- Coat of arms
- Location of Wickenrodt within Birkenfeld district
- Location of Wickenrodt
- Wickenrodt Wickenrodt
- Coordinates: 49°48′58″N 07°21′33″E﻿ / ﻿49.81611°N 7.35917°E
- Country: Germany
- State: Rhineland-Palatinate
- District: Birkenfeld
- Municipal assoc.: Herrstein-Rhaunen

Government
- • Mayor (2019–24): Michael Adam

Area
- • Total: 5.27 km^{2} (2.03 sq mi)
- Elevation: 397 m (1,302 ft)

Population (2024-12-31)
- • Total: 160
- • Density: 30/km^{2} (79/sq mi)
- Time zone: UTC+01:00 (CET)
- • Summer (DST): UTC+02:00 (CEST)
- Postal codes: 55758
- Dialling codes: 06785
- Vehicle registration: BIR
- Website: www.wickenrodt.de

= Wickenrodt =

Wickenrodt is an Ortsgemeinde – a municipality belonging to a Verbandsgemeinde, a kind of collective municipality – in the Birkenfeld district in Rhineland-Palatinate, Germany. It belongs to the Verbandsgemeinde Herrstein-Rhaunen, whose seat is in Herrstein.

==Geography==

===Location===
The municipality lies in the Hunsrück on a plateau overlooking the Hahnenbach valley between Idar-Oberstein and Rhaunen.

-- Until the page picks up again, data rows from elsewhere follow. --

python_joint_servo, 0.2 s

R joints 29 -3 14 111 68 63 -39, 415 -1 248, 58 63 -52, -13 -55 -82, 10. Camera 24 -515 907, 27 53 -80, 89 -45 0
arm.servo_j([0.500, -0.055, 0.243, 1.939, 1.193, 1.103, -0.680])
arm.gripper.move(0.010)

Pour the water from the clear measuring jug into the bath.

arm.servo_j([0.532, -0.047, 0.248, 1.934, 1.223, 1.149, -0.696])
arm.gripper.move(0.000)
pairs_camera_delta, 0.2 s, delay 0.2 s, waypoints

===Neighbouring municipalities===
Wickenrodt borders in the north on the municipality of Bollenbach, in the northeast on the municipality of Bundenbach, in the east on the municipality of Sonnschied, in the south on the municipality of Niederhosenbach, in the southwest on the municipalities of Breitenthal and Oberhosenbach and in the northwest on the municipality of Sulzbach. Wickenrodt also meets the municipality of Griebelschied at a single point in the southeast.

==Politics==

===Municipal council===
The council is made up of 6 council members, who were elected by majority vote at the municipal election held on 7 June 2009, and the honorary mayor as chairman.

===Mayor===
Wickenrodt's mayor is Michael Adam.

===Coat of arms===
The municipality's arms might be described thus: Per bend vert a stylized W and in base an adze in bend argent, and Or a lion rampant gules armed and langued azure.

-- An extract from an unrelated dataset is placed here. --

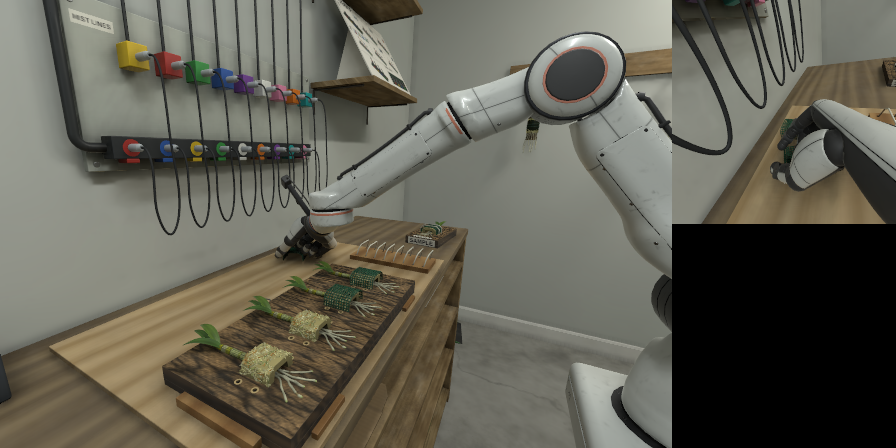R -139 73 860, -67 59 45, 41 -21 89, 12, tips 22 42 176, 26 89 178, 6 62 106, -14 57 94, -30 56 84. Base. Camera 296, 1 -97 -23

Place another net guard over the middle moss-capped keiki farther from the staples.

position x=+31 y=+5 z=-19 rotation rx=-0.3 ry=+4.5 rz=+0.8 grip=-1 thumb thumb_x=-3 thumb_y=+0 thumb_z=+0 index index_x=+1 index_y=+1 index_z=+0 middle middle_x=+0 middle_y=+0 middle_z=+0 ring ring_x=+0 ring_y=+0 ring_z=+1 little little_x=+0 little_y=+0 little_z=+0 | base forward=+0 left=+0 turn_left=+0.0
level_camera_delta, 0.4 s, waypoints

==Culture and sightseeing==

===Buildings===
The following are listed buildings or sites in Rhineland-Palatinate’s Directory of Cultural Monuments:
- Evangelical parish church, Unterdorf – aisleless church; nave essentially Romanesque, alterations in the 18th and 19th centuries; Romanesque quire tower with Late Gothic pointed spire; two bells: one about 1340 by Magister Sifride, Cologne, the newer one marked 1466
- Unterdorf 8 – Evangelical rectory; Classicist building with hipped roof, 1840s

===Regular events===
Each year, the Wickenrodt Beautification Club (Verschönerungsverein Wickenrodt) stages a folk and children's festival (last weekend in July), and the Wickenrodt Riding Club (Reitverein RV Wickenrodt) holds a riding tournament (first weekend in September).

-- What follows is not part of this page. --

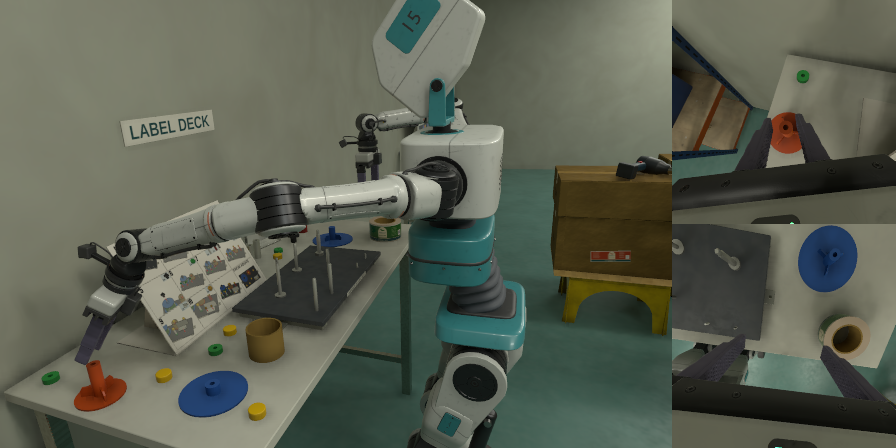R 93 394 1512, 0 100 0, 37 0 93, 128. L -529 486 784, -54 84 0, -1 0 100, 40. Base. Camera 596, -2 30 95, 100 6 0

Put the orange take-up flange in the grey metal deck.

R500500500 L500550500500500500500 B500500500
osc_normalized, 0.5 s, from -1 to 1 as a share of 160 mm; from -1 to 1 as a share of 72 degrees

Every other year (in even-numbered years), Saint Nicholas’s Market (Nikolausmarkt) takes place around the municipal centre on the first Saturday in December.

==Economy and infrastructure==

===Transport===
Running to the southeast of the municipality is Bundesstraße 41, which towards the south leads to the Autobahn A 62 (Kaiserslautern–Trier). Serving nearby Kirn is a railway station on the Nahe Valley Railway (Bingen–Saarbrücken).